Près d'un an après le lancement officiel, la Ville d'Innisfil alloue 350 000 $ supplémentaires pour poursuivre son projet pilote jusqu'en 2019 au moins. Les résidents peuvent se déplacer dans la ville en utilisant le service Uber comme mode de transport en commun.

Un texte de Marie-Hélène Ratel

Plutôt que créer des lignes d’autobus supplémentaires, la municipalité a mis sur pied en mai 2017 un partenariat avec Uber, dans le but d'assurer un meilleur service pour les quelque 36 500 habitants d’un vaste territoire rural.

La municipalité estime économiser ainsi 8 millions de dollars par année.

Les usagers ne déboursent que de trois à cinq dollars pour les déplacements vers des lieux définis, comme certains centres communautaires, l’hôtel de ville, les arrêts d’autobus GO, la station de train GO au sud de Barrie et la succursale Lakeshore de la bibliothèque municipale.

Les autres déplacements vers des destinations sur demande sont aussi moins chers qu'en taxi.

La réponse de la communauté a été très positive depuis le lancement du projet.

Le résident Ryan Deane utilise le service presque toutes les fins de semaine. Il a remarqué une réduction considérable du coût, comparativement à des déplacements avec Uber dans d’autres villes.

Depuis les débuts, plus de 1300 chauffeurs d’Uber ont réalisé au moins un déplacement à Innisfil.

Jean Theriault fait partie de ce nombre. À la semi-retraite, il sert des clients six jours par semaine, 12 heures par jour. Il estime qu’il y a environ une douzaine de chauffeurs à Innisfil qui comme lui se sont créé un emploi à temps plein.
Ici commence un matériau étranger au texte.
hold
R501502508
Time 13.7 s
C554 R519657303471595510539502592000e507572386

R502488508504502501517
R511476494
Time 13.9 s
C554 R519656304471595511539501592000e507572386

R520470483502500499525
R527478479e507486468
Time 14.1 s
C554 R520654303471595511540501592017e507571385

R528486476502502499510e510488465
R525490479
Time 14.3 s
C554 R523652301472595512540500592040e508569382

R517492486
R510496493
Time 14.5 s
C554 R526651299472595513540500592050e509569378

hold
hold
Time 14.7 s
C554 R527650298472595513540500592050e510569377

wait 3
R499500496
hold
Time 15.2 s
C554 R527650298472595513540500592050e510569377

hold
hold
Depuis le lancement du projet, le maire d’Innisfil, Gord Wauchope, dit avoir échangé avec plusieurs maires de villes canadiennes, curieux d’en apprendre davantage sur l’efficacité du système.
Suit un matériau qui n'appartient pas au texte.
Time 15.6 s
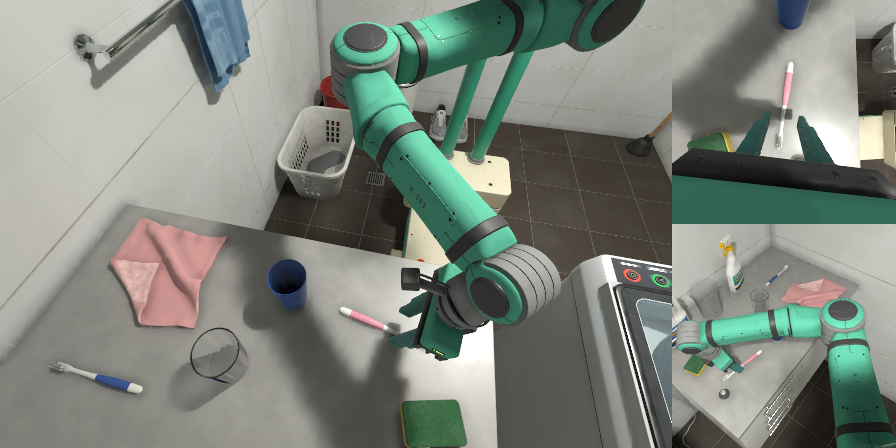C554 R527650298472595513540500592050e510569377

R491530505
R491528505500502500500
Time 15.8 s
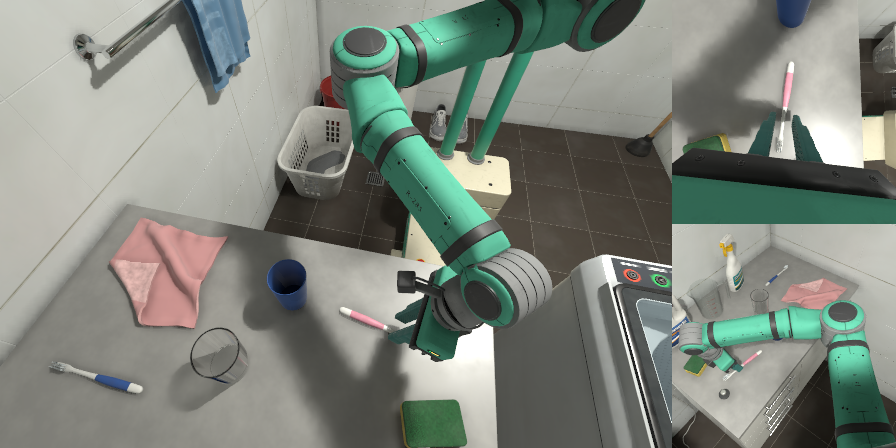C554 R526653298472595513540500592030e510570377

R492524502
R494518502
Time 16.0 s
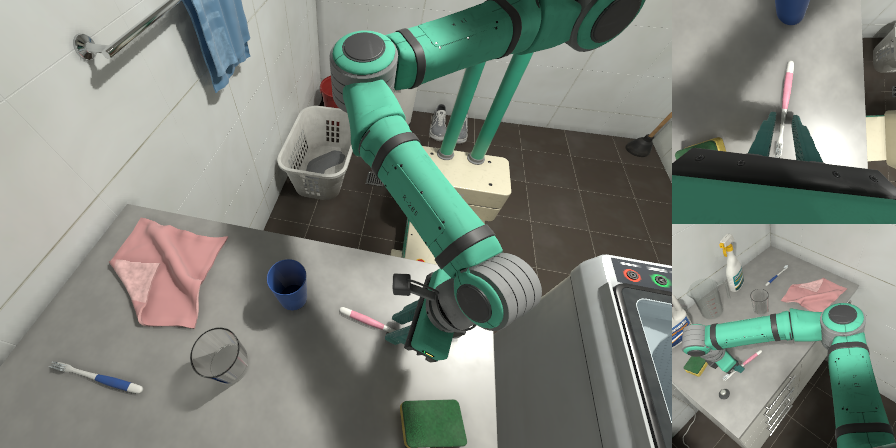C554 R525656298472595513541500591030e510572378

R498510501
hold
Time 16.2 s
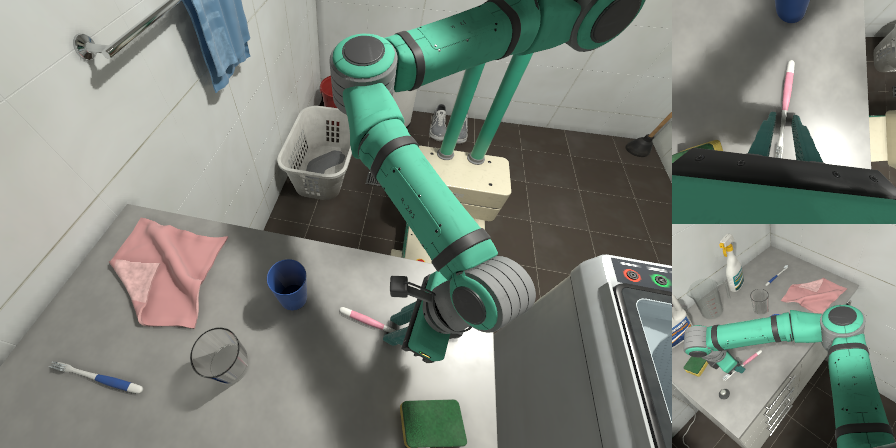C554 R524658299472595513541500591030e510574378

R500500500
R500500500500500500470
Selon lui, il s’agit d’une solution optimale pour les municipalités de taille moyenne, semblable à Innisfil.

Le maire Wauchope croit que le projet pourrait être efficace encore plusieurs années, jusqu’à ce que la population dépasse les 50 000 habitants d’ici 2031.

À ce moment-là, explique-t-il, le conseil municipal devra se pencher sur la question et sans doute envisager l’ajout de lignes d’autobus.